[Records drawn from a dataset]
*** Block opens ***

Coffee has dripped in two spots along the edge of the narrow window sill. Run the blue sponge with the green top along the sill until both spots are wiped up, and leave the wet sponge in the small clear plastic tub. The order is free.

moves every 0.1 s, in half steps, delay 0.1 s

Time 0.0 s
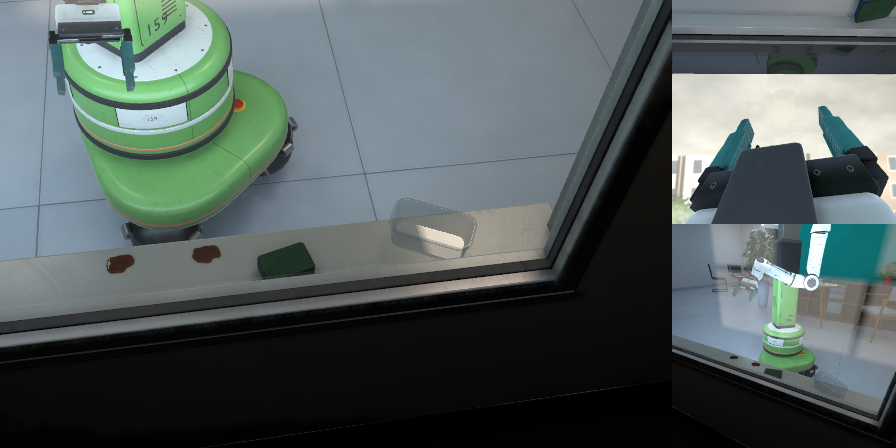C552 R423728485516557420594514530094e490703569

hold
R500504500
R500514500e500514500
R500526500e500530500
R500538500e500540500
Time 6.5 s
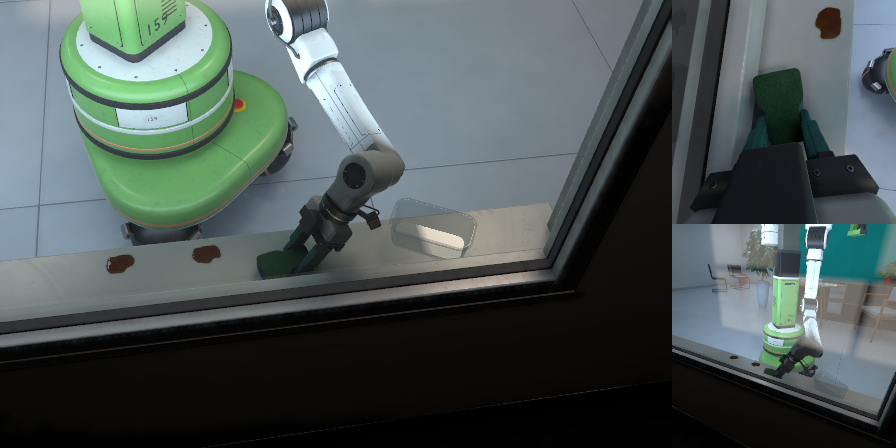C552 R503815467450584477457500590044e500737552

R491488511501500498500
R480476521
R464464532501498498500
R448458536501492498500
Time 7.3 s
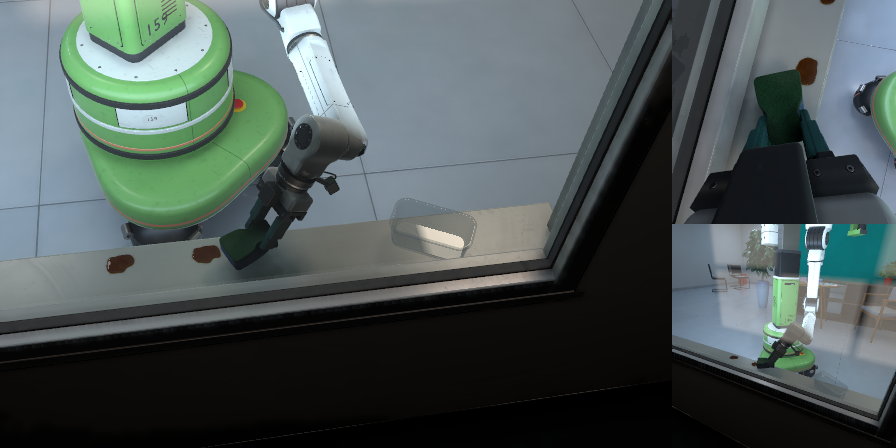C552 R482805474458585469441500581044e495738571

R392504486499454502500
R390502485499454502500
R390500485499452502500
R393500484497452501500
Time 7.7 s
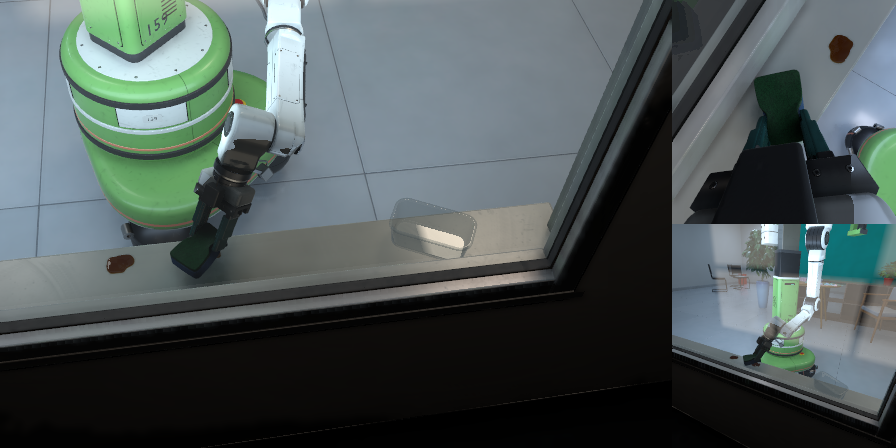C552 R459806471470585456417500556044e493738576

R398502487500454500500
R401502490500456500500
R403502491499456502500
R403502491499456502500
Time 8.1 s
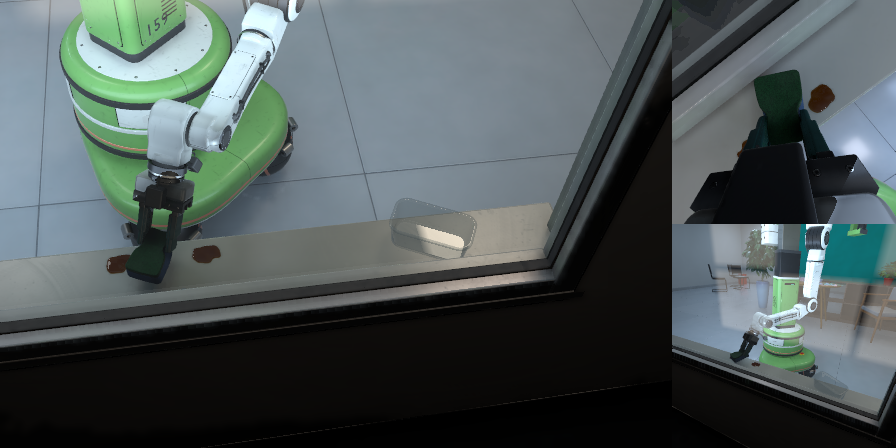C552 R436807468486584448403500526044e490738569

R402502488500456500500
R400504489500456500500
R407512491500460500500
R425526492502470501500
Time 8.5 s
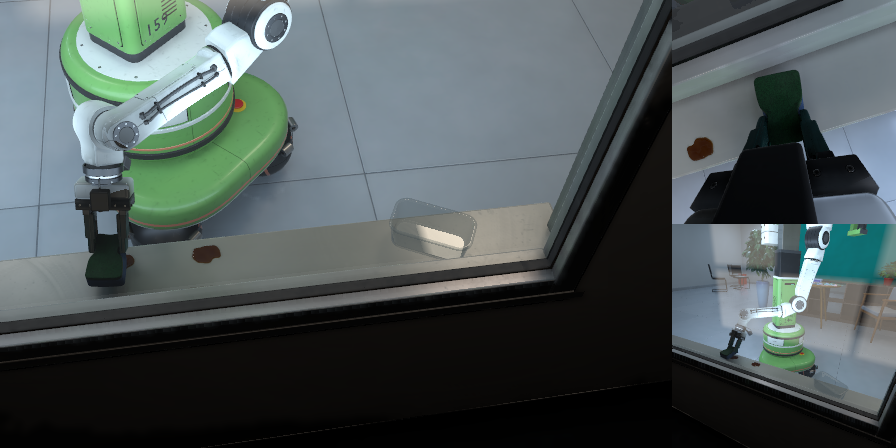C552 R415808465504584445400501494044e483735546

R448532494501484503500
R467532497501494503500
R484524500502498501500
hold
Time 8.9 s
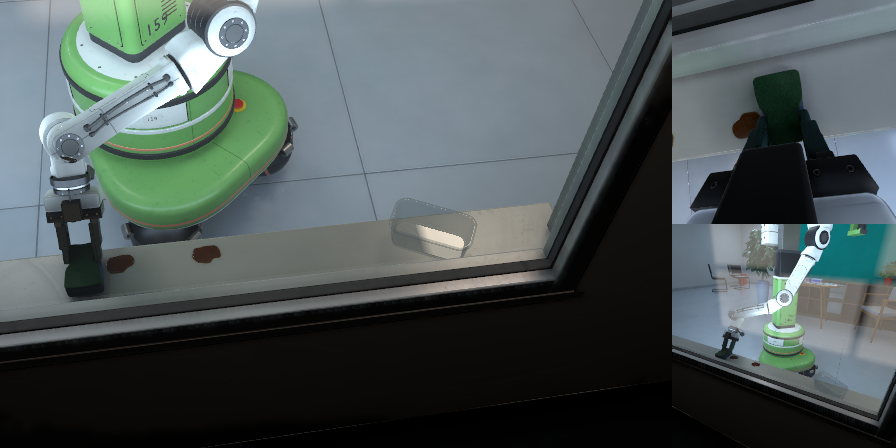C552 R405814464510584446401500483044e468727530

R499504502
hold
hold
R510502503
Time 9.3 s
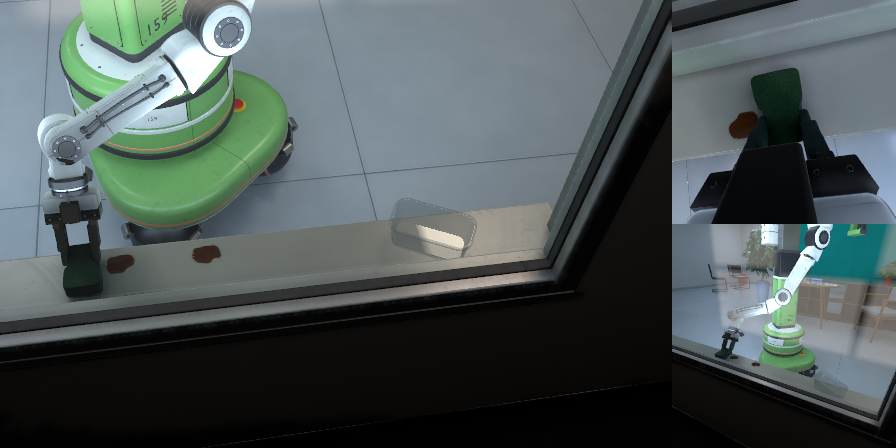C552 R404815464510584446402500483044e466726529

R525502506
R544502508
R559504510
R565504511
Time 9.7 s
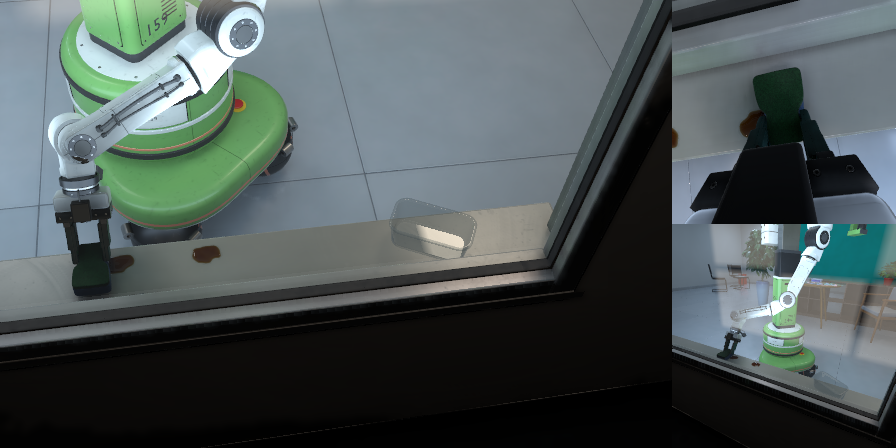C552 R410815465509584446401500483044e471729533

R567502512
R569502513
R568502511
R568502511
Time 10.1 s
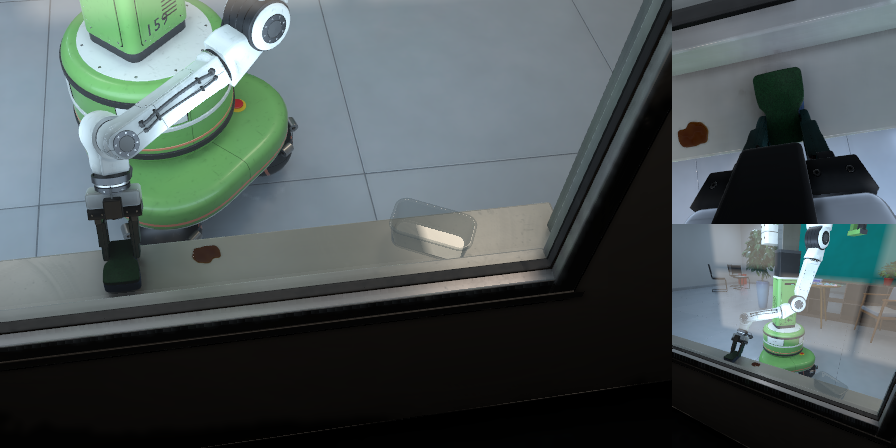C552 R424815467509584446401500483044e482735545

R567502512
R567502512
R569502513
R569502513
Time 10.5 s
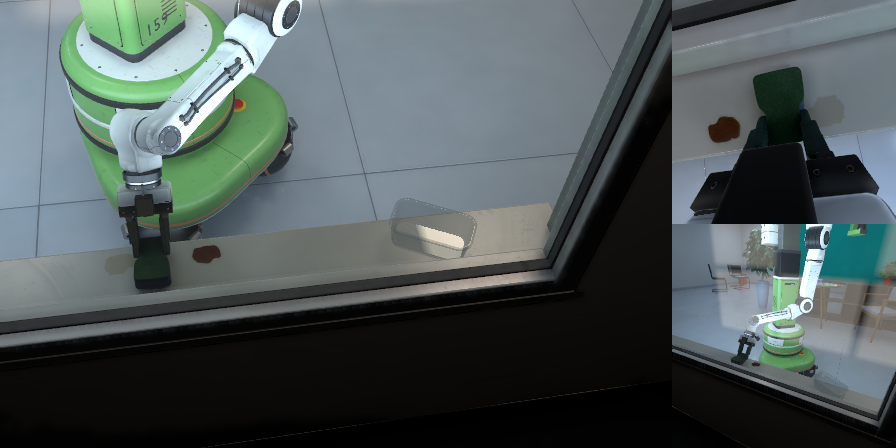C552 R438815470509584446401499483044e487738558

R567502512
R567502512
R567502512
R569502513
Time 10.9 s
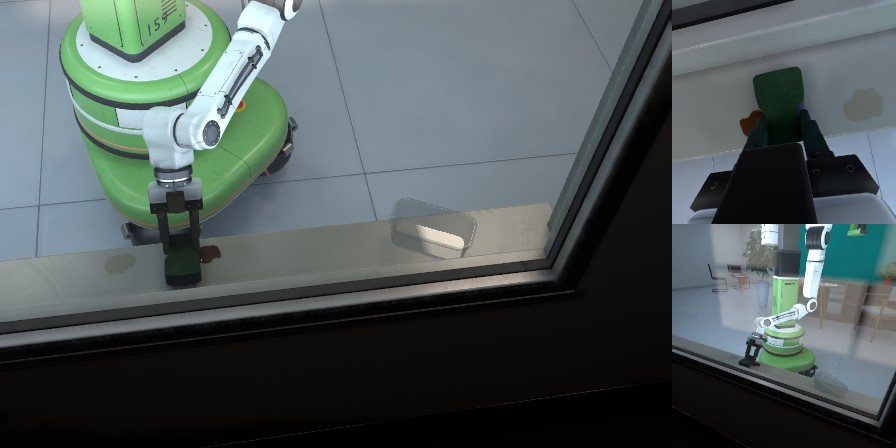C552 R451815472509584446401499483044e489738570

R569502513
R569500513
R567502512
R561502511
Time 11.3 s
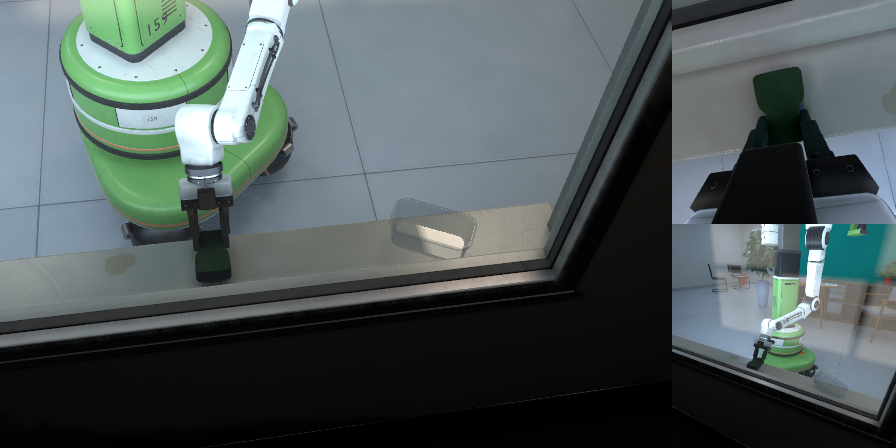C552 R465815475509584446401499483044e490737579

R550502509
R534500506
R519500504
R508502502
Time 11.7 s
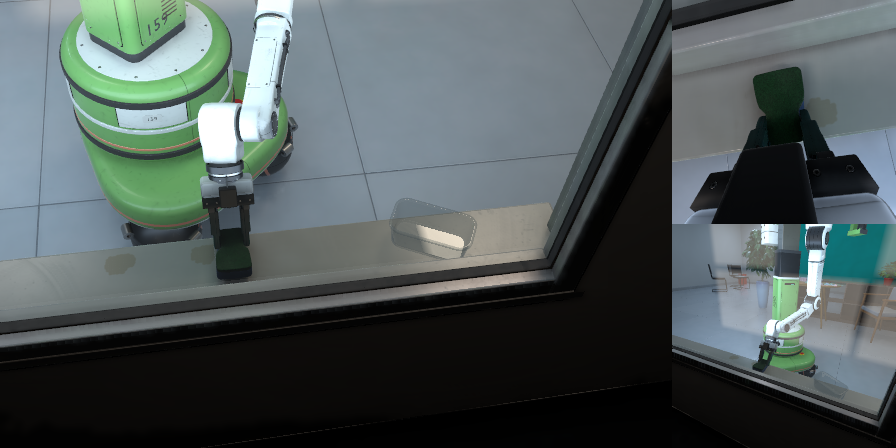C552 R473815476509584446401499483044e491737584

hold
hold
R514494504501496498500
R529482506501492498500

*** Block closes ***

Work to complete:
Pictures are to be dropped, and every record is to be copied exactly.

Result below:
Coffee has dripped in two spots along the edge of the narrow window sill. Run the blue sponge with the green top along the sill until both spots are wiped up, and leave the wet sponge in the small clear plastic tub. The order is free.

moves every 0.1 s, in half steps, delay 0.1 s

Time 0.0 s
C552 R423728485516557420594514530094e490703569

hold
R500504500
R500514500e500514500
R500526500e500530500
R500538500e500540500
Time 6.5 s
C552 R503815467450584477457500590044e500737552

R491488511501500498500
R480476521
R464464532501498498500
R448458536501492498500
Time 7.3 s
C552 R482805474458585469441500581044e495738571

R392504486499454502500
R390502485499454502500
R390500485499452502500
R393500484497452501500
Time 7.7 s
C552 R459806471470585456417500556044e493738576

R398502487500454500500
R401502490500456500500
R403502491499456502500
R403502491499456502500
Time 8.1 s
C552 R436807468486584448403500526044e490738569

R402502488500456500500
R400504489500456500500
R407512491500460500500
R425526492502470501500
Time 8.5 s
C552 R415808465504584445400501494044e483735546

R448532494501484503500
R467532497501494503500
R484524500502498501500
hold
Time 8.9 s
C552 R405814464510584446401500483044e468727530

R499504502
hold
hold
R510502503
Time 9.3 s
C552 R404815464510584446402500483044e466726529

R525502506
R544502508
R559504510
R565504511
Time 9.7 s
C552 R410815465509584446401500483044e471729533

R567502512
R569502513
R568502511
R568502511
Time 10.1 s
C552 R424815467509584446401500483044e482735545

R567502512
R567502512
R569502513
R569502513
Time 10.5 s
C552 R438815470509584446401499483044e487738558

R567502512
R567502512
R567502512
R569502513
Time 10.9 s
C552 R451815472509584446401499483044e489738570

R569502513
R569500513
R567502512
R561502511
Time 11.3 s
C552 R465815475509584446401499483044e490737579

R550502509
R534500506
R519500504
R508502502
Time 11.7 s
C552 R473815476509584446401499483044e491737584

hold
hold
R514494504501496498500
R529482506501492498500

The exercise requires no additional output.